複数の武器を選べるゲームで別の武器を使用してみたら無双できた時の様に、貞一は自分に合った武器はハンマーだと確信した。ハンマーは面での攻撃のため攻撃範囲も広く、貞一の様に強化魔法で底上げされた力を頼りに重いっきし武器を振り回す戦闘スタイルとマッチしていた。繊細な調整をせずとも、確かなダメージを与えることができる。
「すごい威力だな。魔鋼がここまで飛んでいるぞ」
貞一が一人盛り上がっている間に、レリアは貞一が吹き飛ばした魔鋼を拾ってきてくれたようだ。
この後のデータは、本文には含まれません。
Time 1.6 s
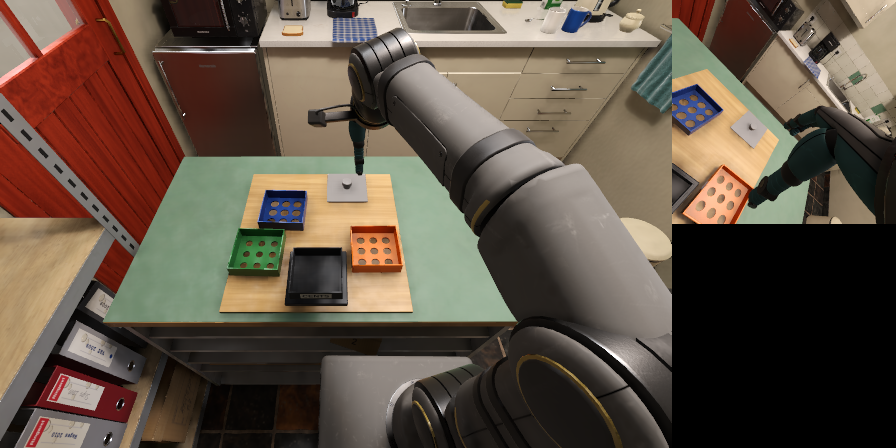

当たり前の様に、レリアはゴーレムを即殺している。貞一の粉々になったゴーレムと違い、レリアが相手したゴーレムは綺麗に一文字に斬られていた。若干中心からずれているのは魔鋼を傷つけないためか。断面には魔鋼がはまっていたのであろう穴が開いていた。
これじゃピッケルの意味が無いでござるね。
ゴーレムから魔鋼を掘り出すまでもなく、どちらも簡単に採取できてしまった。奥へ行けば岩ではなく鉱石を纏うゴーレムもいるため、ピッケルはその時出番が来るだろう。
「拾ってくれてありがとうでござる。色はどうでござるか?」
「どちらも黒だ。まだ2体だが、やはり白混じりは洞窟まで行かないと出なそうだな」
2体のゴーレムの魔鋼は、お目当ての白混じりどころか、色付きでもなかった。魔物は魔境の奥に行くほど強くなるため、レア魔鋼は奥まで行かないと難しいだろう。
すぐに出てもつまらないでござるからね。
そんななめたことを考えながら、貞一は次なるゴーレムを探して魔境を進んでいった。